Как было жаль, что Данька мог только помогать и дарить. А ему бы сейчас размахнуться и съездить вору вдоль ушей.
— Куркуль паршивый! — орал вслед оскорблённый в лучших чувствах ворюга.
Данька уходил, не глядя и не слушая. Единственное, что интересовало его, да и то, чисто умозрительно: как быстро вороватые мужички растащат всю созданную им дорогу.
— Ого, кого я вижу! Да это же наш дурачок! Ты, братец, говорить не научился?
Была бы у Даньки хоть капля силы, он бы загавкал. А так остаётся потихоньку шагать, поглядывая, не летит ли со спины удар плётки.
— Ты смотри, — разливался староста, — я тебя пожалел, не стал драть, как мог бы. Теперь твоя очередь мне добром платить. Где дом мой, небось, знаешь. И нечего смотреть на меня бельмами, что у варёного барана. Всё ты слышишь, всё понимаешь. Следы твоих зубов у меня до сих пор не сошли. Но я зла не держу, хотя должок за тобой остался, и отдавать его надо. Слушай сюда, дурачок и зарубай на носу. Мне вокруг усадьбы забор нужен. Не тот плетень, что сейчас стоит, а настоящий забор из кондового леса. Брёвнышек наколдуешь, сколько там надо, зашкуришь, как толковый плотник делает. Концы затешешь, просмолишь, чтобы никакая гниль их не тронула. Вкопаешь по периметру, а поверх…
Данька не слушал, да и не мог слышать. В ушах набатом звучал злой голос начальника:
— Имя? Плётки хочешь? А вот ещё! Ы-их!
Данька, спотыкаясь сделал шаг. Он не видел, что это шаг навстречу старосте и его шелепам. И сам староста не мог ничего разглядеть в глазах, состоящих, кажется из одного беспросветного зрачка. Кто видел такие глаза и остался в разуме, рассказывает потом, что это очень страшно.
Мучитель попятился и оступился, брязнувшись всей многопудовой тушей в подведомственную канаву. Плеск грязной воды, стоны, проклятия, крики больше не касались Данькиных чувств. Хотелось только уйти от всего, что не даёт дышать. Он шёл уже через сосновый бор, окружавший село, и не понимал куда и зачем бредёт.

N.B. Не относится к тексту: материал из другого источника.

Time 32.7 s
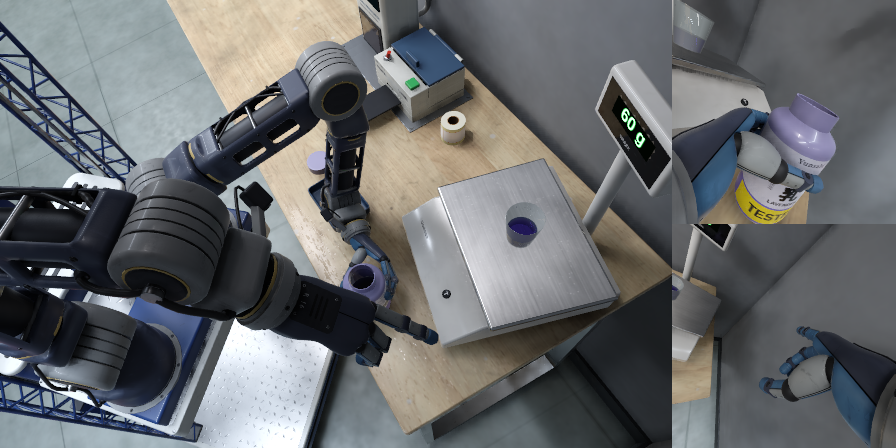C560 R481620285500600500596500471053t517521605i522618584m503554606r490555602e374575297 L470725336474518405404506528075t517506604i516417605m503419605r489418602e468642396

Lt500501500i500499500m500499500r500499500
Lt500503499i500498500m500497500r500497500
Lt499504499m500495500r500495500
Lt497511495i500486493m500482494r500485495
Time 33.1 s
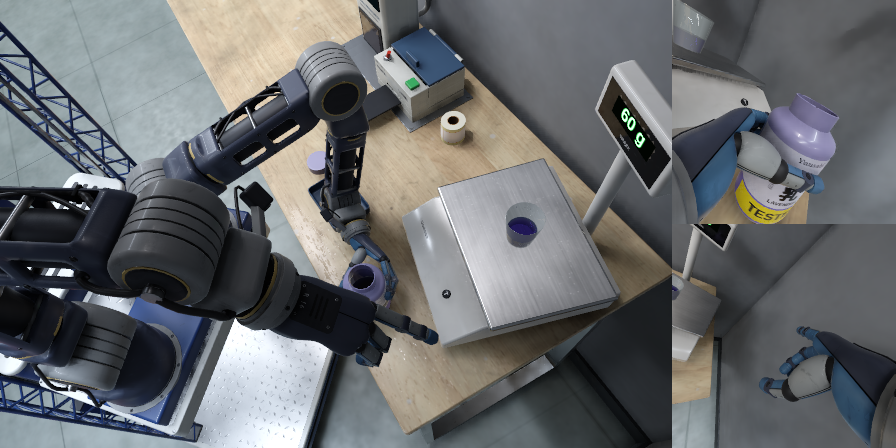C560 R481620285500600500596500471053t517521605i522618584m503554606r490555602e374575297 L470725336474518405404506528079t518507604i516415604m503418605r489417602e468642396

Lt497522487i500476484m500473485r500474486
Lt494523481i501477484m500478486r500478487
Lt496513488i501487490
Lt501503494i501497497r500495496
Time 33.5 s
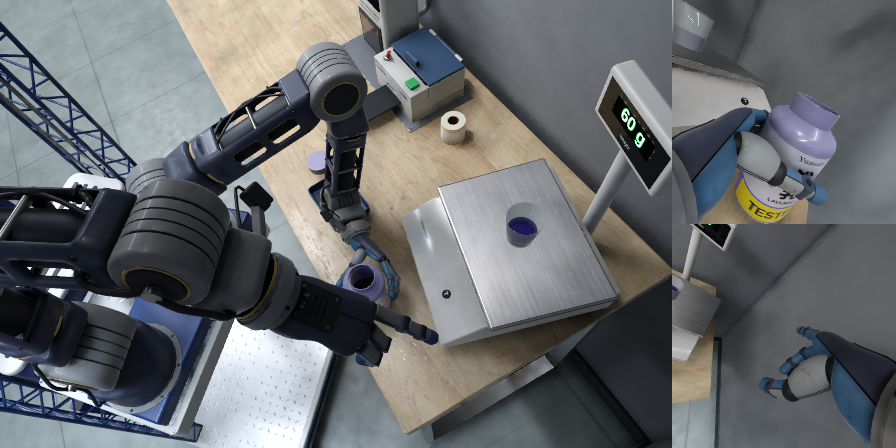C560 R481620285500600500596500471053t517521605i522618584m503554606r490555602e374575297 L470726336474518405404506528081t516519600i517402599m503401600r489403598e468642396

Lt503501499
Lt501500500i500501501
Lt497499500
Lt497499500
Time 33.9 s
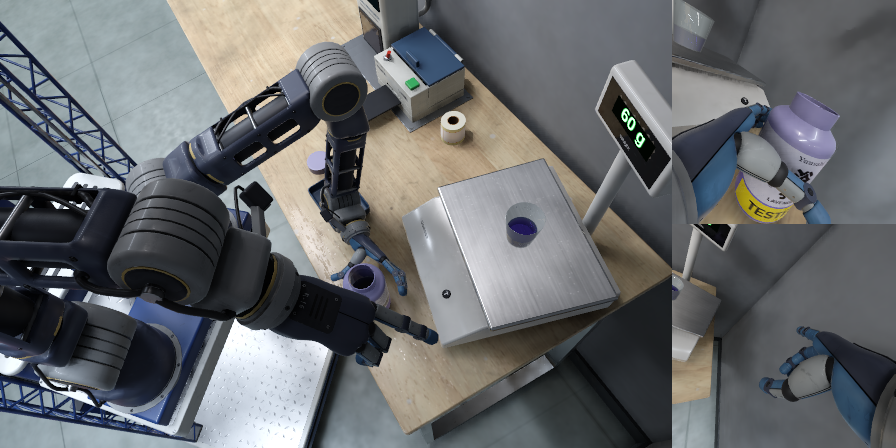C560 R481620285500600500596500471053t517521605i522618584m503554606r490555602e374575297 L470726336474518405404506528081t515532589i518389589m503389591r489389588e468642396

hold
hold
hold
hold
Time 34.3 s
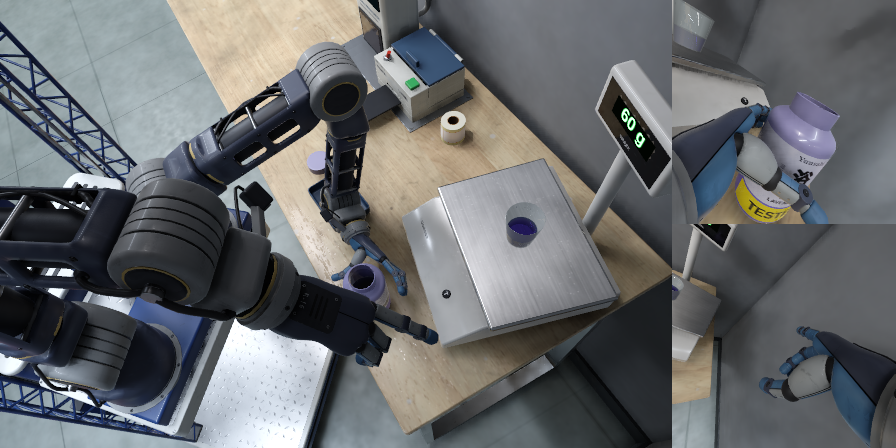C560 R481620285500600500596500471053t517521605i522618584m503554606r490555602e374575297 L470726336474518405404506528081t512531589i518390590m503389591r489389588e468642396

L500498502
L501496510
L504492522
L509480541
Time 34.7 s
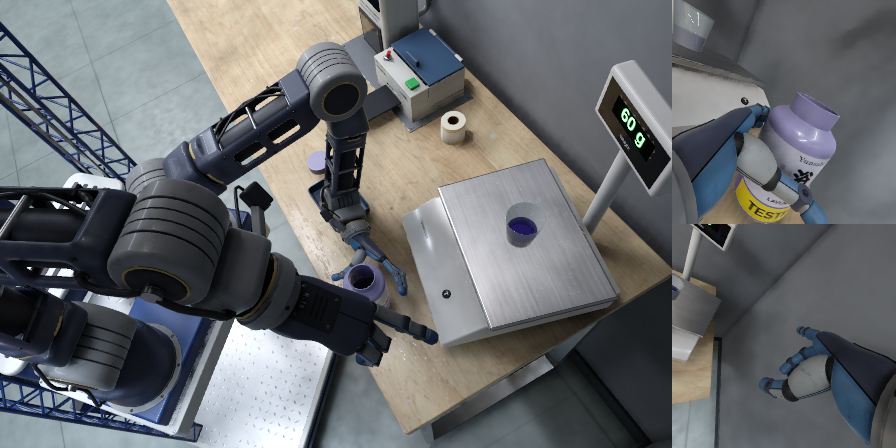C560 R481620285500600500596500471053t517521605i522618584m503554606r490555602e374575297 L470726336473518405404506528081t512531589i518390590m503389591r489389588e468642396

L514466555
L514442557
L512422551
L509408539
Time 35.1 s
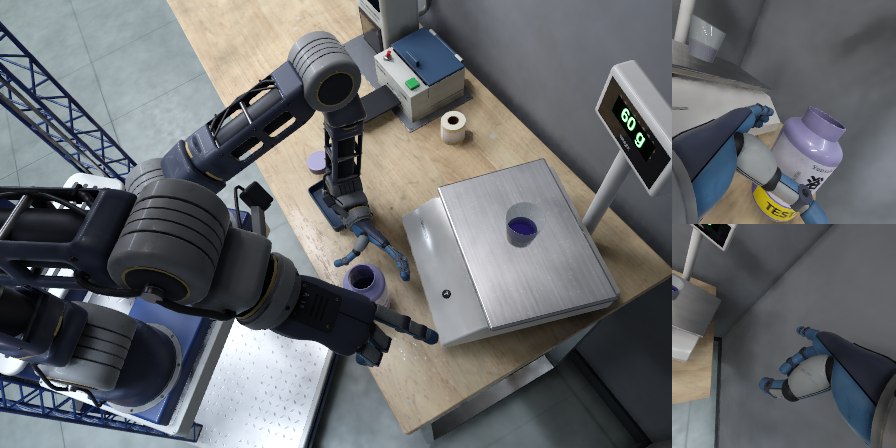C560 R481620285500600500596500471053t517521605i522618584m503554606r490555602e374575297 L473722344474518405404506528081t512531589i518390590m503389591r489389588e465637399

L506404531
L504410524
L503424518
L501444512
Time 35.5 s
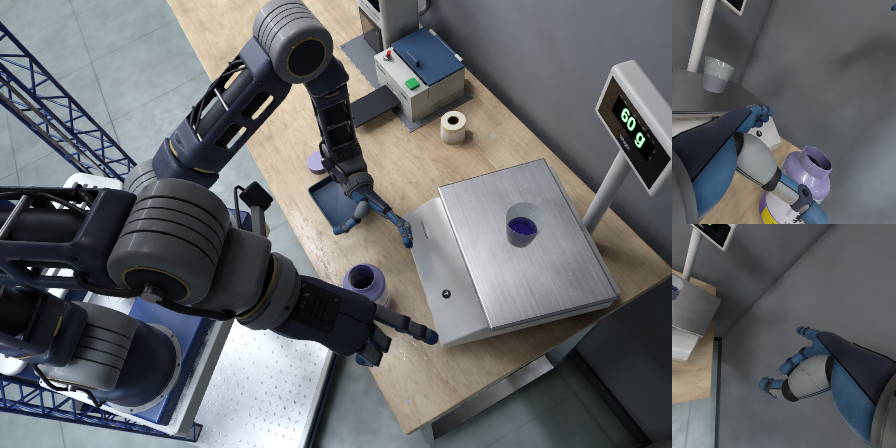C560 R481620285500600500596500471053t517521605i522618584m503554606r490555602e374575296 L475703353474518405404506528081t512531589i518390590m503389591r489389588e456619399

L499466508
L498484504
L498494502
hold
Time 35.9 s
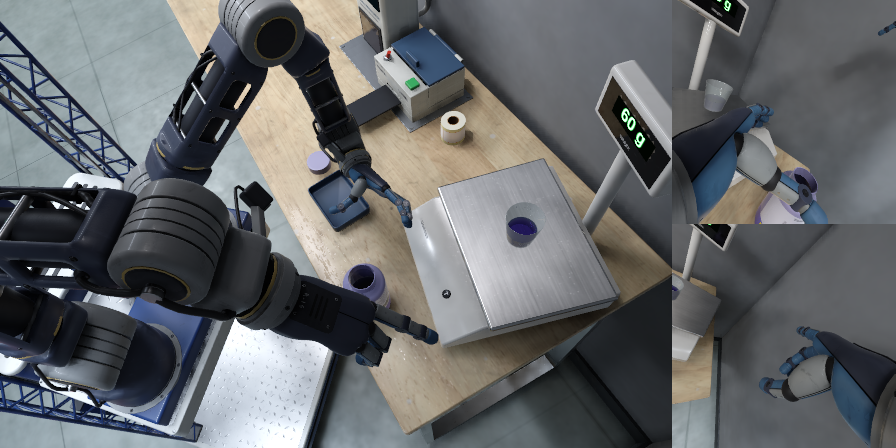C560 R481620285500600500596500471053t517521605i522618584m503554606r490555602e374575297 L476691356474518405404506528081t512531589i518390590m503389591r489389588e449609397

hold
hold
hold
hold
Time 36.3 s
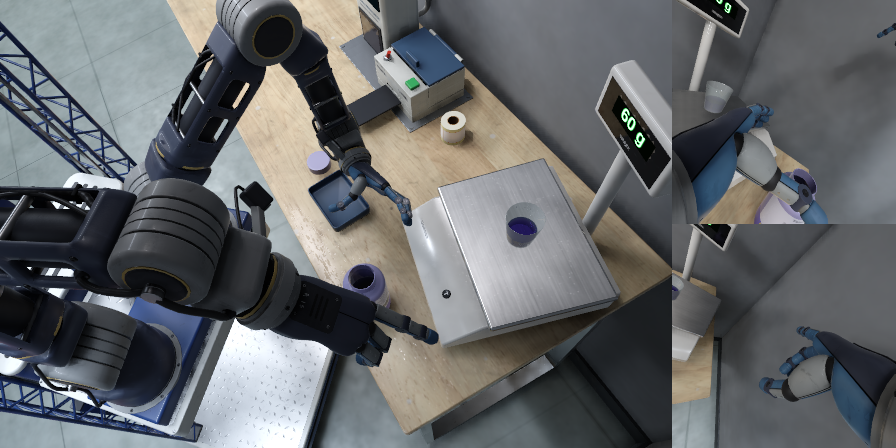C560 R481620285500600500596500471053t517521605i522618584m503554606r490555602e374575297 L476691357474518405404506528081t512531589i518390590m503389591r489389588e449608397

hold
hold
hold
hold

За один день сожрала его деревня. Выпила силу, бросила пустое тело, словно паук высосанную муху. Данька не чуял, как споткнулся, ударившись виском о твёрдый сосновый корень, упал, потеряв сознание.
Народная мудрость учит: «Знай смётку, помирай скорчась». Самое время было помирать, но Данька дышал, не чувствуя, что рядом сидит уродка Алёна. Она гладит слипшиеся от крови волосы, усмиряя боль. Немилостивая судьба запрещает юродивой произносить хоть единое слово, но Алёна упрямо шепчет:
— У киски — боли, у собачки — боли, а у Данечки-умнички — заживи.
И лицо уродки сияет ярче утренней зари.